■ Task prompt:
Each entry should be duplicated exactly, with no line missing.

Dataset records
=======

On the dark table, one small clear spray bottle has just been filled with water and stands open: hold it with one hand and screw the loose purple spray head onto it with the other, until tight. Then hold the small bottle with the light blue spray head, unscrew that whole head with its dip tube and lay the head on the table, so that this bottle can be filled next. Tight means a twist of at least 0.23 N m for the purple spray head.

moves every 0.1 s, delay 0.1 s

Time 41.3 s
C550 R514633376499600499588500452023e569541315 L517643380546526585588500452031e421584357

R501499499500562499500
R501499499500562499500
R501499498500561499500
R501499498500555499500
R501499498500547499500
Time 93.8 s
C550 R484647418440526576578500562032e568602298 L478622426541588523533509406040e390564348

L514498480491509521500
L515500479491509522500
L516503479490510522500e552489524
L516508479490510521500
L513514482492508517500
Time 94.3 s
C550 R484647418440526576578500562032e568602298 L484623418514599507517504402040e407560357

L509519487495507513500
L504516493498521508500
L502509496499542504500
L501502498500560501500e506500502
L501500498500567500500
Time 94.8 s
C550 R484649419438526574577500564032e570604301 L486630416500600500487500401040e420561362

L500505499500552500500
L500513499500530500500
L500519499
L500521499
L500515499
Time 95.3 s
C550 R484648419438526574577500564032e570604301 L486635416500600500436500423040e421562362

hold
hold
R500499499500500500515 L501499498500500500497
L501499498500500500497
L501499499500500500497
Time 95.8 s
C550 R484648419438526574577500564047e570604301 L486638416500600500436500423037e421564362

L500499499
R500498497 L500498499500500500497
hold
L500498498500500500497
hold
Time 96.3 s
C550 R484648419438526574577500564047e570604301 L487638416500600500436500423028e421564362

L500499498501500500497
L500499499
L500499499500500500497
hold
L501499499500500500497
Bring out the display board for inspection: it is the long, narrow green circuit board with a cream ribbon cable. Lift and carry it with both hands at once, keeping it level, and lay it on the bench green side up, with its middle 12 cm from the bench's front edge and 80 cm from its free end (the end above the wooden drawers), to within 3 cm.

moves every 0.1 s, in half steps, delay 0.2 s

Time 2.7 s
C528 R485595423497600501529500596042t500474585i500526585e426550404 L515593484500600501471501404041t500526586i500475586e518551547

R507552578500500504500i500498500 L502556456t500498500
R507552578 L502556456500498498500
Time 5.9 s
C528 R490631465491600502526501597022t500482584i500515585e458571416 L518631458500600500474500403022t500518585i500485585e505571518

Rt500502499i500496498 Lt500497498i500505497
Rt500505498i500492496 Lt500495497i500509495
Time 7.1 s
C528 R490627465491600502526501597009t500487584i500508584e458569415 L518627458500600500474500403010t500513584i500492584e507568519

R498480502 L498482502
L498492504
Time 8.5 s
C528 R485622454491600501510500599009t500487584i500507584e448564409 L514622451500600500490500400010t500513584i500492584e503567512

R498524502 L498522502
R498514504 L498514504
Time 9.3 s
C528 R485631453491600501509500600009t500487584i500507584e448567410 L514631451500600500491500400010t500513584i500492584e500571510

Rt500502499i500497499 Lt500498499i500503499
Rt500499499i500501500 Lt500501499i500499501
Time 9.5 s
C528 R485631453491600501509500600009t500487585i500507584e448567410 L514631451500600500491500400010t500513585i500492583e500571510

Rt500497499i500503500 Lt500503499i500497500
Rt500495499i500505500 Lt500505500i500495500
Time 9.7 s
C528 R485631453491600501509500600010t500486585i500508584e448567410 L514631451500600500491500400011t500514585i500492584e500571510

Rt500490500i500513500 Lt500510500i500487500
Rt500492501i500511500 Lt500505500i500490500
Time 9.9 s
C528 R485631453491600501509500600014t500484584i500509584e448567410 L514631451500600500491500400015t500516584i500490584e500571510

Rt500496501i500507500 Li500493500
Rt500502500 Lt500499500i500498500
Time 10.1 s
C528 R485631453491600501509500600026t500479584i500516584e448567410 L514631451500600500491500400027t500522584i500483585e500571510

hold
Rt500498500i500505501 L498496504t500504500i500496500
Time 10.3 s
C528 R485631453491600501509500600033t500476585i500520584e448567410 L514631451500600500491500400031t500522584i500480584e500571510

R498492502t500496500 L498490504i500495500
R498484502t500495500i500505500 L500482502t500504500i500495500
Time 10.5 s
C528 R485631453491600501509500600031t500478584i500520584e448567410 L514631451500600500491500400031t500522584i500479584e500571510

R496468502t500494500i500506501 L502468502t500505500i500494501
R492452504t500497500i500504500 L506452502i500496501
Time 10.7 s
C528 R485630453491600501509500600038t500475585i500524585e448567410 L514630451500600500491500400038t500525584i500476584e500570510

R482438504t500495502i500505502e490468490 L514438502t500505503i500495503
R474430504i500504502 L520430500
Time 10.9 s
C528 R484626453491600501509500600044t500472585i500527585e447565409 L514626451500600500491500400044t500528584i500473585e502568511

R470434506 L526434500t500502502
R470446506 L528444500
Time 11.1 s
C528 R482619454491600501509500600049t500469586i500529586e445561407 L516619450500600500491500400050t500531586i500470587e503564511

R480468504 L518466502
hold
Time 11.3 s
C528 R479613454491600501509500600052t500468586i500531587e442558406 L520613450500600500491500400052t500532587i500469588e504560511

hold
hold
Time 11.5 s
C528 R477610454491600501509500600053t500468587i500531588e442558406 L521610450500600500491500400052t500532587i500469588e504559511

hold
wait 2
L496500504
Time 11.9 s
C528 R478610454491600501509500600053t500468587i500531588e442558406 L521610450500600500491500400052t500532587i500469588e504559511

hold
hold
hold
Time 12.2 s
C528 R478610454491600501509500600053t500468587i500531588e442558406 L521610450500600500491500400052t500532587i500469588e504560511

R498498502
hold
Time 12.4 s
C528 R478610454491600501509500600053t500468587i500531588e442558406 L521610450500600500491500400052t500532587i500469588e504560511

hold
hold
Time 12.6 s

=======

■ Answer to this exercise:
On the dark table, one small clear spray bottle has just been filled with water and stands open: hold it with one hand and screw the loose purple spray head onto it with the other, until tight. Then hold the small bottle with the light blue spray head, unscrew that whole head with its dip tube and lay the head on the table, so that this bottle can be filled next. Tight means a twist of at least 0.23 N m for the purple spray head.

moves every 0.1 s, delay 0.1 s

Time 41.3 s
C550 R514633376499600499588500452023e569541315 L517643380546526585588500452031e421584357

R501499499500562499500
R501499499500562499500
R501499498500561499500
R501499498500555499500
R501499498500547499500
Time 93.8 s
C550 R484647418440526576578500562032e568602298 L478622426541588523533509406040e390564348

L514498480491509521500
L515500479491509522500
L516503479490510522500e552489524
L516508479490510521500
L513514482492508517500
Time 94.3 s
C550 R484647418440526576578500562032e568602298 L484623418514599507517504402040e407560357

L509519487495507513500
L504516493498521508500
L502509496499542504500
L501502498500560501500e506500502
L501500498500567500500
Time 94.8 s
C550 R484649419438526574577500564032e570604301 L486630416500600500487500401040e420561362

L500505499500552500500
L500513499500530500500
L500519499
L500521499
L500515499
Time 95.3 s
C550 R484648419438526574577500564032e570604301 L486635416500600500436500423040e421562362

hold
hold
R500499499500500500515 L501499498500500500497
L501499498500500500497
L501499499500500500497
Time 95.8 s
C550 R484648419438526574577500564047e570604301 L486638416500600500436500423037e421564362

L500499499
R500498497 L500498499500500500497
hold
L500498498500500500497
hold
Time 96.3 s
C550 R484648419438526574577500564047e570604301 L487638416500600500436500423028e421564362

L500499498501500500497
L500499499
L500499499500500500497
hold
L501499499500500500497
Bring out the display board for inspection: it is the long, narrow green circuit board with a cream ribbon cable. Lift and carry it with both hands at once, keeping it level, and lay it on the bench green side up, with its middle 12 cm from the bench's front edge and 80 cm from its free end (the end above the wooden drawers), to within 3 cm.

moves every 0.1 s, in half steps, delay 0.2 s

Time 2.7 s
C528 R485595423497600501529500596042t500474585i500526585e426550404 L515593484500600501471501404041t500526586i500475586e518551547

R507552578500500504500i500498500 L502556456t500498500
R507552578 L502556456500498498500
Time 5.9 s
C528 R490631465491600502526501597022t500482584i500515585e458571416 L518631458500600500474500403022t500518585i500485585e505571518

Rt500502499i500496498 Lt500497498i500505497
Rt500505498i500492496 Lt500495497i500509495
Time 7.1 s
C528 R490627465491600502526501597009t500487584i500508584e458569415 L518627458500600500474500403010t500513584i500492584e507568519

R498480502 L498482502
L498492504
Time 8.5 s
C528 R485622454491600501510500599009t500487584i500507584e448564409 L514622451500600500490500400010t500513584i500492584e503567512

R498524502 L498522502
R498514504 L498514504
Time 9.3 s
C528 R485631453491600501509500600009t500487584i500507584e448567410 L514631451500600500491500400010t500513584i500492584e500571510

Rt500502499i500497499 Lt500498499i500503499
Rt500499499i500501500 Lt500501499i500499501
Time 9.5 s
C528 R485631453491600501509500600009t500487585i500507584e448567410 L514631451500600500491500400010t500513585i500492583e500571510

Rt500497499i500503500 Lt500503499i500497500
Rt500495499i500505500 Lt500505500i500495500
Time 9.7 s
C528 R485631453491600501509500600010t500486585i500508584e448567410 L514631451500600500491500400011t500514585i500492584e500571510

Rt500490500i500513500 Lt500510500i500487500
Rt500492501i500511500 Lt500505500i500490500
Time 9.9 s
C528 R485631453491600501509500600014t500484584i500509584e448567410 L514631451500600500491500400015t500516584i500490584e500571510

Rt500496501i500507500 Li500493500
Rt500502500 Lt500499500i500498500
Time 10.1 s
C528 R485631453491600501509500600026t500479584i500516584e448567410 L514631451500600500491500400027t500522584i500483585e500571510

hold
Rt500498500i500505501 L498496504t500504500i500496500
Time 10.3 s
C528 R485631453491600501509500600033t500476585i500520584e448567410 L514631451500600500491500400031t500522584i500480584e500571510

R498492502t500496500 L498490504i500495500
R498484502t500495500i500505500 L500482502t500504500i500495500
Time 10.5 s
C528 R485631453491600501509500600031t500478584i500520584e448567410 L514631451500600500491500400031t500522584i500479584e500571510

R496468502t500494500i500506501 L502468502t500505500i500494501
R492452504t500497500i500504500 L506452502i500496501
Time 10.7 s
C528 R485630453491600501509500600038t500475585i500524585e448567410 L514630451500600500491500400038t500525584i500476584e500570510

R482438504t500495502i500505502e490468490 L514438502t500505503i500495503
R474430504i500504502 L520430500
Time 10.9 s
C528 R484626453491600501509500600044t500472585i500527585e447565409 L514626451500600500491500400044t500528584i500473585e502568511

R470434506 L526434500t500502502
R470446506 L528444500
Time 11.1 s
C528 R482619454491600501509500600049t500469586i500529586e445561407 L516619450500600500491500400050t500531586i500470587e503564511

R480468504 L518466502
hold
Time 11.3 s
C528 R479613454491600501509500600052t500468586i500531587e442558406 L520613450500600500491500400052t500532587i500469588e504560511

hold
hold
Time 11.5 s
C528 R477610454491600501509500600053t500468587i500531588e442558406 L521610450500600500491500400052t500532587i500469588e504559511

hold
wait 2
L496500504
Time 11.9 s
C528 R478610454491600501509500600053t500468587i500531588e442558406 L521610450500600500491500400052t500532587i500469588e504559511

hold
hold
hold
Time 12.2 s
C528 R478610454491600501509500600053t500468587i500531588e442558406 L521610450500600500491500400052t500532587i500469588e504560511

R498498502
hold
Time 12.4 s
C528 R478610454491600501509500600053t500468587i500531588e442558406 L521610450500600500491500400052t500532587i500469588e504560511

hold
hold
Time 12.6 s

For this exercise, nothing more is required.